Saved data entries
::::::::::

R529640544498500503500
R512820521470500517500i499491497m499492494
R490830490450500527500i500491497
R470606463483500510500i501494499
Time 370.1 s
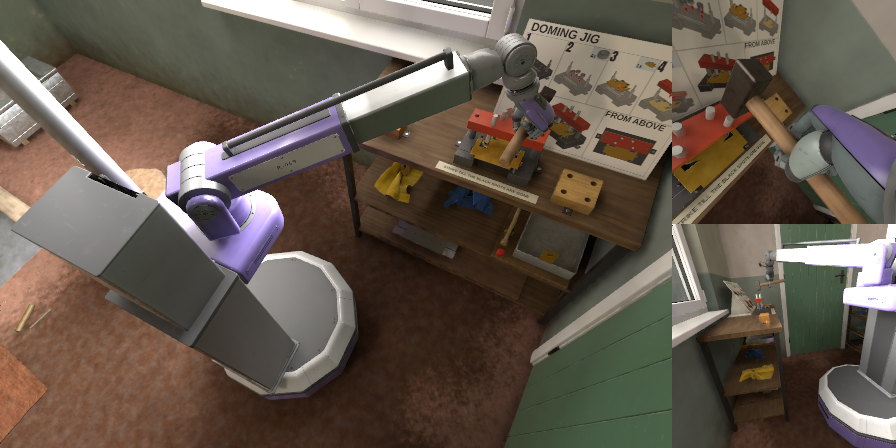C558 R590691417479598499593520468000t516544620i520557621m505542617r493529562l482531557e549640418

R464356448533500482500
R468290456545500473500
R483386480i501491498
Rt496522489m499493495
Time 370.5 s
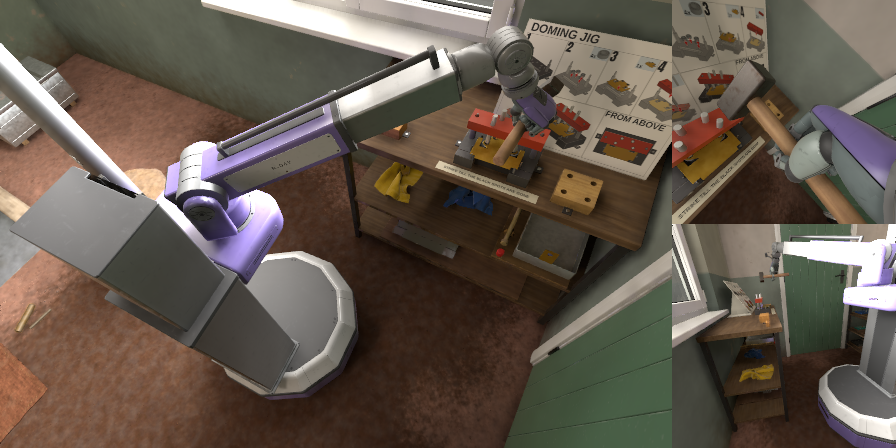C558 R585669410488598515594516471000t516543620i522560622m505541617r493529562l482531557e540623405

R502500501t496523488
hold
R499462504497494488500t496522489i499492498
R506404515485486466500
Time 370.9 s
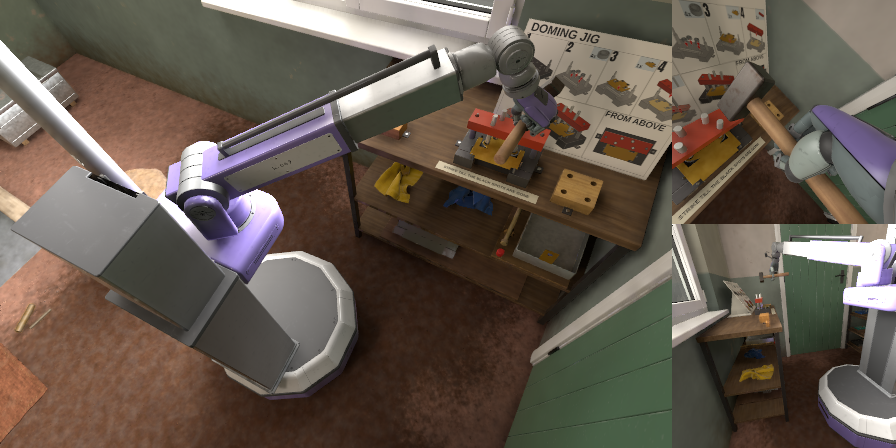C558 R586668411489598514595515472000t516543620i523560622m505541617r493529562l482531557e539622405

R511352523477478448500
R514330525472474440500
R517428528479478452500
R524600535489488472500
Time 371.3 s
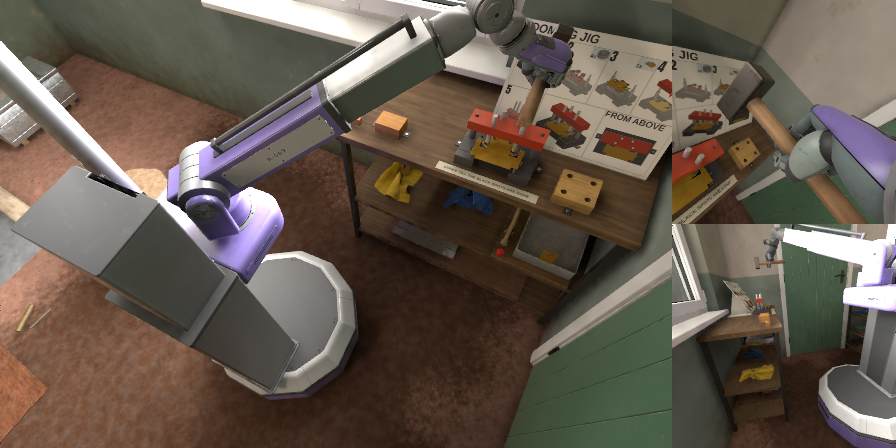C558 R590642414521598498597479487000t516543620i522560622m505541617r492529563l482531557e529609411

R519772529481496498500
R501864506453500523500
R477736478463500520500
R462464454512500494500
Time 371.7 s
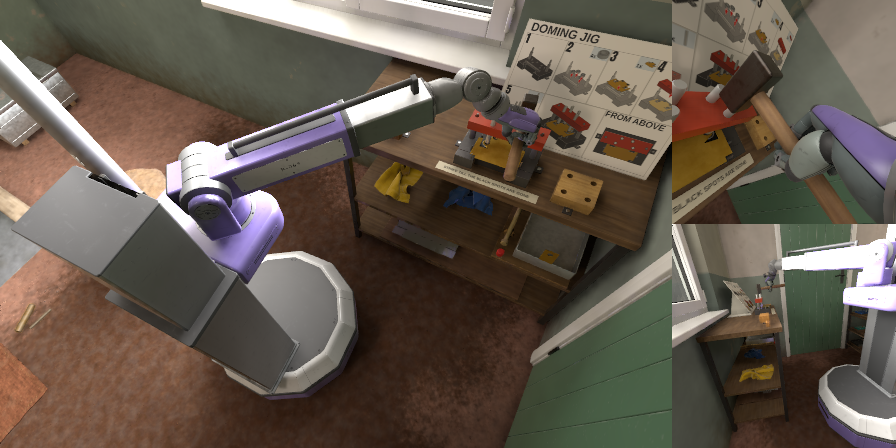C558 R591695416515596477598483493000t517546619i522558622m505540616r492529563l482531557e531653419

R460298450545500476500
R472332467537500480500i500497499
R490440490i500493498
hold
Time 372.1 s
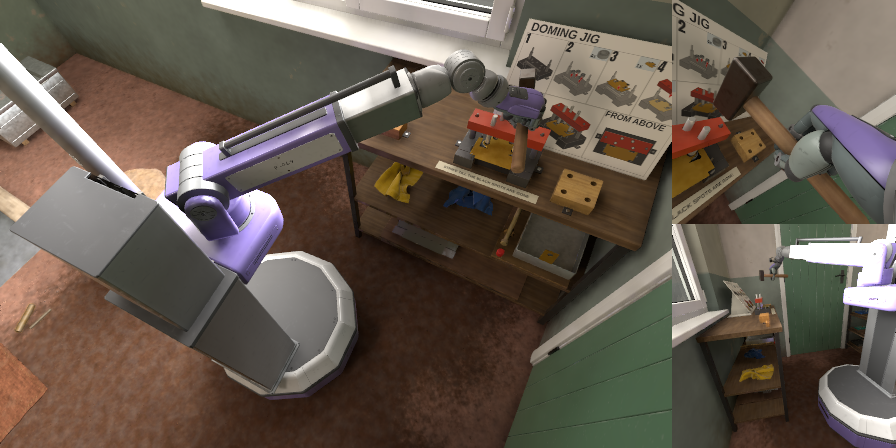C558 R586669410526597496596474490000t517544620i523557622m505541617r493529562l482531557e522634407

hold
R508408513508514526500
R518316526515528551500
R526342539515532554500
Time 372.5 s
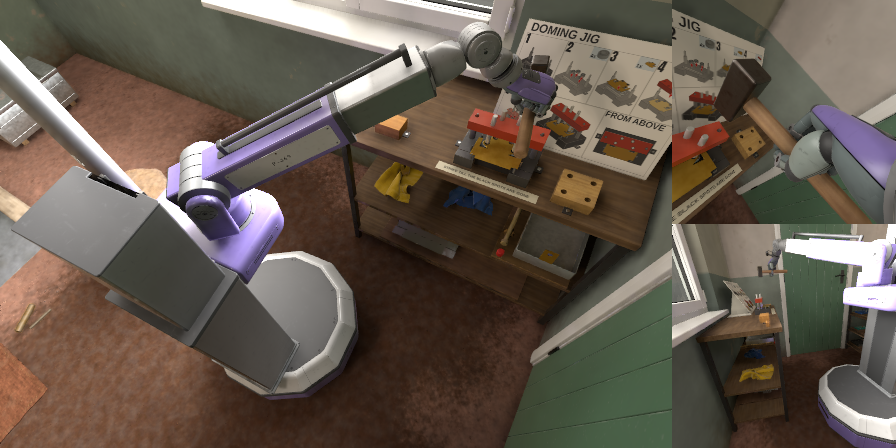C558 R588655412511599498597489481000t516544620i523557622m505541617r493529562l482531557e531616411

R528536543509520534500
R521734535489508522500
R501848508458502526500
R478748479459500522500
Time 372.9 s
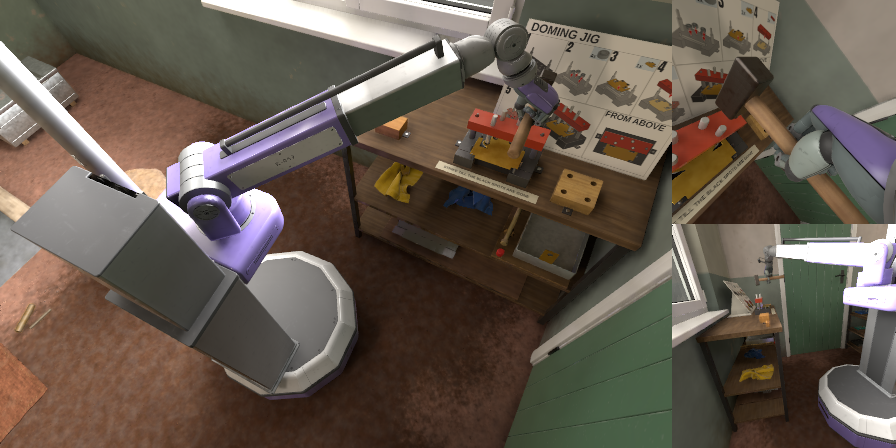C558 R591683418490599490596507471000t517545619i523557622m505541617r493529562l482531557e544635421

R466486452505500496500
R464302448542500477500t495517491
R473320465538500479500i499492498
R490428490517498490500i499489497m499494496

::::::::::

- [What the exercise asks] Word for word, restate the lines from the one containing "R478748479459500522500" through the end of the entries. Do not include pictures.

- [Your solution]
R478748479459500522500
Time 372.9 s
C558 R591683418490599490596507471000t517545619i523557622m505541617r493529562l482531557e544635421

R466486452505500496500
R464302448542500477500t495517491
R473320465538500479500i499492498
R490428490517498490500i499489497m499494496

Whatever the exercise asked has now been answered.